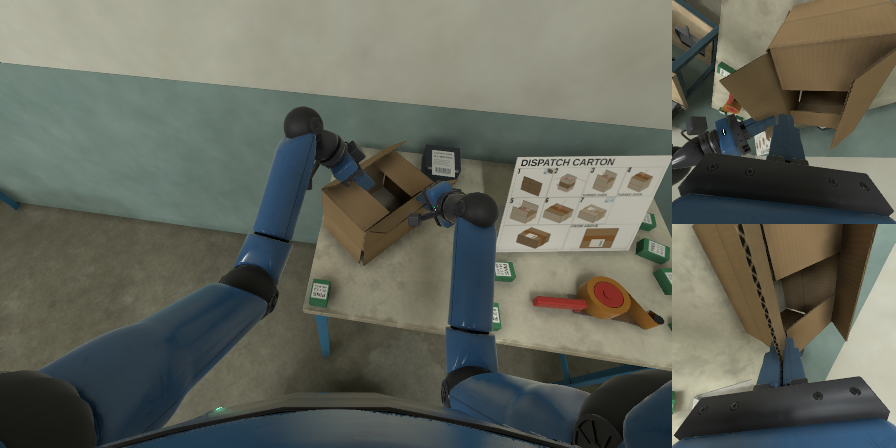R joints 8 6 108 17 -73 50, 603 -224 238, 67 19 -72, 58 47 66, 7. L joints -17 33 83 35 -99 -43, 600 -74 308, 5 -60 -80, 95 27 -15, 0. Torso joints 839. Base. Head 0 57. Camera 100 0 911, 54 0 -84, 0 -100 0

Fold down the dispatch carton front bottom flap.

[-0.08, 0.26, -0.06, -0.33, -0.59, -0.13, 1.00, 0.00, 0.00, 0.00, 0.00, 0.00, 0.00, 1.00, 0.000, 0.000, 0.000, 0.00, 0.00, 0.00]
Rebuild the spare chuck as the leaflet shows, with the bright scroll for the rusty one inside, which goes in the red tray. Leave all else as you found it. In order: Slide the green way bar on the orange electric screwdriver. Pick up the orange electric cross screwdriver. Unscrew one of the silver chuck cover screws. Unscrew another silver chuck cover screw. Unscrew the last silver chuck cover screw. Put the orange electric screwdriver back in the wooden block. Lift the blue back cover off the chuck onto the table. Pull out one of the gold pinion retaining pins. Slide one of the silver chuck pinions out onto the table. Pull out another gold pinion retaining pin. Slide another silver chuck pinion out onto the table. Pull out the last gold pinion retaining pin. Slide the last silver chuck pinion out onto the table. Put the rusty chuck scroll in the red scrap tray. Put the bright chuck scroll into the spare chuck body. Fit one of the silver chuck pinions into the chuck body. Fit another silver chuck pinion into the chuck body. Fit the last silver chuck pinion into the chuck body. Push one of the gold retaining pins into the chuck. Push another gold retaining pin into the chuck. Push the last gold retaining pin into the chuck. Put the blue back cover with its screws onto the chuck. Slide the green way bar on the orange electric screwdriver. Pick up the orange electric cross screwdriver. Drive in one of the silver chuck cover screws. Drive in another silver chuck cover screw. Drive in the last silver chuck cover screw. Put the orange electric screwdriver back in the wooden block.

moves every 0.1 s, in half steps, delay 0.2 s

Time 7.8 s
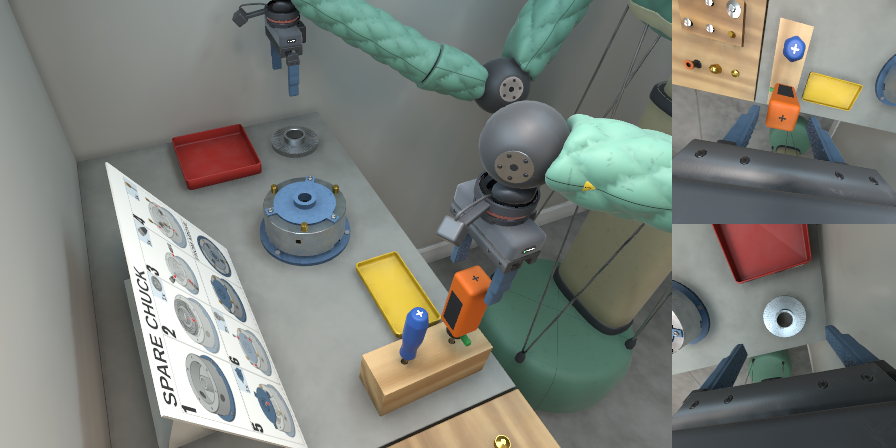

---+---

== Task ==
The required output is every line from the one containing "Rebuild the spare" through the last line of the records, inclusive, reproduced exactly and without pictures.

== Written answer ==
Rebuild the spare chuck as the leaflet shows, with the bright scroll for the rusty one inside, which goes in the red tray. Leave all else as you found it. In order: Slide the green way bar on the orange electric screwdriver. Pick up the orange electric cross screwdriver. Unscrew one of the silver chuck cover screws. Unscrew another silver chuck cover screw. Unscrew the last silver chuck cover screw. Put the orange electric screwdriver back in the wooden block. Lift the blue back cover off the chuck onto the table. Pull out one of the gold pinion retaining pins. Slide one of the silver chuck pinions out onto the table. Pull out another gold pinion retaining pin. Slide another silver chuck pinion out onto the table. Pull out the last gold pinion retaining pin. Slide the last silver chuck pinion out onto the table. Put the rusty chuck scroll in the red scrap tray. Put the bright chuck scroll into the spare chuck body. Fit one of the silver chuck pinions into the chuck body. Fit another silver chuck pinion into the chuck body. Fit the last silver chuck pinion into the chuck body. Push one of the gold retaining pins into the chuck. Push another gold retaining pin into the chuck. Push the last gold retaining pin into the chuck. Put the blue back cover with its screws onto the chuck. Slide the green way bar on the orange electric screwdriver. Pick up the orange electric cross screwdriver. Drive in one of the silver chuck cover screws. Drive in another silver chuck cover screw. Drive in the last silver chuck cover screw. Put the orange electric screwdriver back in the wooden block.

moves every 0.1 s, in half steps, delay 0.2 s

Time 7.8 s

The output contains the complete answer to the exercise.